To @{text star_class_defs} we would like to add theorems
about @{term nat_of}, @{term int_of}, @{term meet},
@{term join}, etc.
Also, we would like to create introduction rules for new
constants.
*}
ML_setup {*
val atomizers = map thm ["atomize_all", "atomize_imp", "atomize_eq"]
val Ifun_defs = thms "Ifun_defs" @ [thm "Iset_of_def"]
val star_class_defs = thms "star_class_defs"
val transfer_defs = atomizers @ Ifun_defs @ star_class_defs
val transfer_start = thm "transfer_start"
val transfer_intros = thms "transfer_intros"
val transfer_Ifun = thm "transfer_Ifun"
*}
text {*
Next we define the ML function @{text unstar_term}.
This function takes a term, and gives back an equivalent
term that does not contain any references to the @{text star}
type constructor. Hopefully the resulting term will still be
type-correct: Any constant whose type contains @{text star}
should either be polymorphic (so that it will still work at
the un-starred instance) or listed in @{text star_consts}
(so it can be removed).
Maybe @{text star_consts} should be extensible?
*}
ML_setup {*
local
fun unstar_typ (Type ("StarType.star",[t])) = unstar_typ t
| unstar_typ (Type (a, Ts)) = Type (a, map unstar_typ Ts)
| unstar_typ T = T
val star_consts =
[ "StarType.star_of", "StarType.Ifun"
, "StarType.Ifun_of", "StarType.Ifun2"
, "StarType.Ifun2_of", "StarType.Ipred"
, "StarType.Ipred_of", "StarType.Ipred2"
, "StarType.Ipred2_of", "StarType.Iset"
, "StarType.Iset_of", "StarType.unstar" ]
fun is_star_const a = exists (fn x => x = a) star_consts
in
fun unstar_term (Const(a,T) $ x) = if (is_star_const a)
then (unstar_term x)
else (Const(a,unstar_typ T) $ unstar_term x)
| unstar_term (f $ t) = unstar_term f $ unstar_term t
| unstar_term (Const(a,T)) = Const(a,unstar_typ T)
| unstar_term (Abs(a,T,t)) = Abs(a,unstar_typ T,unstar_term t)
| unstar_term t = t
end
*}
text {*
The @{text transfer_thm_of} function takes a term that
represents a proposition, and proves that it is logically
equivalent to the un-starred version. Assuming all goes
well, it returns a theorem asserting the equivalence.
*}
text {*
TODO: We need some error messages for when things go
wrong.
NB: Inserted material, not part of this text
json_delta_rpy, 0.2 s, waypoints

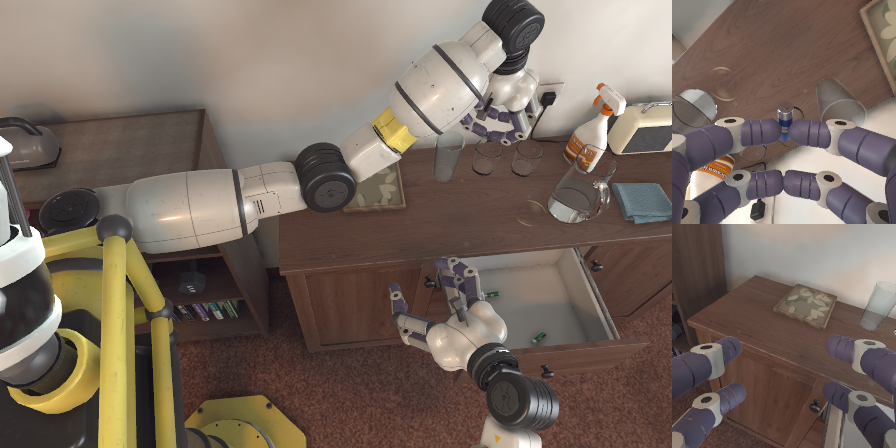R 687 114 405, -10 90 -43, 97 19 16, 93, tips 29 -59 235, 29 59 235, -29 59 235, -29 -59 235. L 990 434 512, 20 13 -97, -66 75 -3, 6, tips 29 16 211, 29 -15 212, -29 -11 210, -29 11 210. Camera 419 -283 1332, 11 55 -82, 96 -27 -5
Errors may be caused by constants that don't have
matching introduction rules, or quantifiers over wrong types.
*}
ML_setup {*
local
val tacs =
[ match_tac [transitive_thm] 1
, resolve_tac [transfer_start] 1
, REPEAT_ALL_NEW (resolve_tac transfer_intros) 1
, match_tac [reflexive_thm] 1 ]
in
fun transfer_thm_of sg ths t =
let val u = unstar_term t
val e = Const("==", propT --> propT --> propT)
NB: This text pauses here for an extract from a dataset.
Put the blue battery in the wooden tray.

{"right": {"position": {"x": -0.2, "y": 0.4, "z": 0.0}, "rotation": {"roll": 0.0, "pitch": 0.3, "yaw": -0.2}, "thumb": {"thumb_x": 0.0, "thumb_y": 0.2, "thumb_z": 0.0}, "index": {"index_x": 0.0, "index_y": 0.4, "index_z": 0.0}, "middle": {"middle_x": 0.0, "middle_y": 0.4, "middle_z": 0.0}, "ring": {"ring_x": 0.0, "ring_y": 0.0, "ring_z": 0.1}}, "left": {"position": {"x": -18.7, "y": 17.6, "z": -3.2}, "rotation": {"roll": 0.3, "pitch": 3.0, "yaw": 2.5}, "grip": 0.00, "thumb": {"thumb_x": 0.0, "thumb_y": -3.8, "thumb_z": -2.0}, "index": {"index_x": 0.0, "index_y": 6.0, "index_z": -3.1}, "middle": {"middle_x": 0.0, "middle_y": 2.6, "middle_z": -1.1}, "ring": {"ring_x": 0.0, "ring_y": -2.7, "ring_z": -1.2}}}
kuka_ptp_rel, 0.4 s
val c = cterm_of sg (e $ t $ u)
in prove_goalw_cterm (transfer_defs @ ths) c (fn _ => tacs)
end
end
*}
text {*
Instead of applying the @{thm [source] transfer_start} rule
right away, the proof of each transfer theorem starts with the
transitivity rule @{text "\<lbrakk>P \<equiv> ?Q; ?Q \<equiv> P'\<rbrakk> \<Longrightarrow> P \<equiv> P'"}, which
introduces a new unbound schematic variable @{text ?Q}. The first
premise @{text "P \<equiv> ?Q"} is solved by recursively using
@{thm [source] transfer_start} and @{thm [source] transfer_intros}.
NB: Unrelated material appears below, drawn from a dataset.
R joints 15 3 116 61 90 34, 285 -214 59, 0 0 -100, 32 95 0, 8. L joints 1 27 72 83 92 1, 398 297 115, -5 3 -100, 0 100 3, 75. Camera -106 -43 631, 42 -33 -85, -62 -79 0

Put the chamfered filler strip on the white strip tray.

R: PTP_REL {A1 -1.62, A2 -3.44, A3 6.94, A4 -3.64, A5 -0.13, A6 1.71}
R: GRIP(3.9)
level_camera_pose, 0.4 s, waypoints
Each rule application adds constraints to the form of @{text ?Q};
by the time the first premise is proved, @{text ?Q} is completely
bound to the value of @{term P'}. Finally, the second premise is
resolved with the reflexivity rule @{text "P' \<equiv> P'"}.
*}
text {*
The delayed binding is necessary for the correct operation of the
introduction rule @{thm [source] transfer_Ifun}:
@{thm transfer_Ifun[of f _ x]}. With a subgoal of the form
@{term "f \<star> x \<equiv> star_n (\<lambda>n. F n (X n))"}, we would like to bind @{text ?F}
to @{text F} and @{text ?X} to @{term X}. Unfortunately, higher-order
unification finds more than one possible match, and binds @{text ?F}
to @{term "\<lambda>x. x"} by default. If the right-hand side of the subgoal
contains an unbound schematic variable instead of the explicit
application @{term "F n (X n)"}, then we can ensure that there is
only one possible way to match the rule.
*}
ML_setup {*
fun transfer_tac ths =
SUBGOAL (fn (t,i) =>
(fn th =>
let val tr = transfer_thm_of (sign_of_thm th) ths t
in rewrite_goals_tac [tr] th
end
)
)
*}
text {*
Finally we set up the @{text transfer} method. It takes
an optional list of definitions as arguments; they are
passed along to @{text transfer_thm_of}, which expands
the definitions before attempting to prove the transfer
theorem.
*}
method_setup transfer = {*
Method.thms_args
(fn ths => Method.SIMPLE_METHOD' HEADGOAL (transfer_tac ths))
*} "transfer principle"
text {* Sample theorems *}
lemma Ifun_inject: "\<And>f g. (Ifun f = Ifun g) = (f = g)"
by transfer (rule refl)
lemma unstar_inject: "\<And>x y. (unstar x = unstar y) = (x = y)"
by transfer (rule refl)
lemma Iset_inject: "\<And>A B. (Iset A = Iset B) = (A = B)"
by transfer (rule refl)
end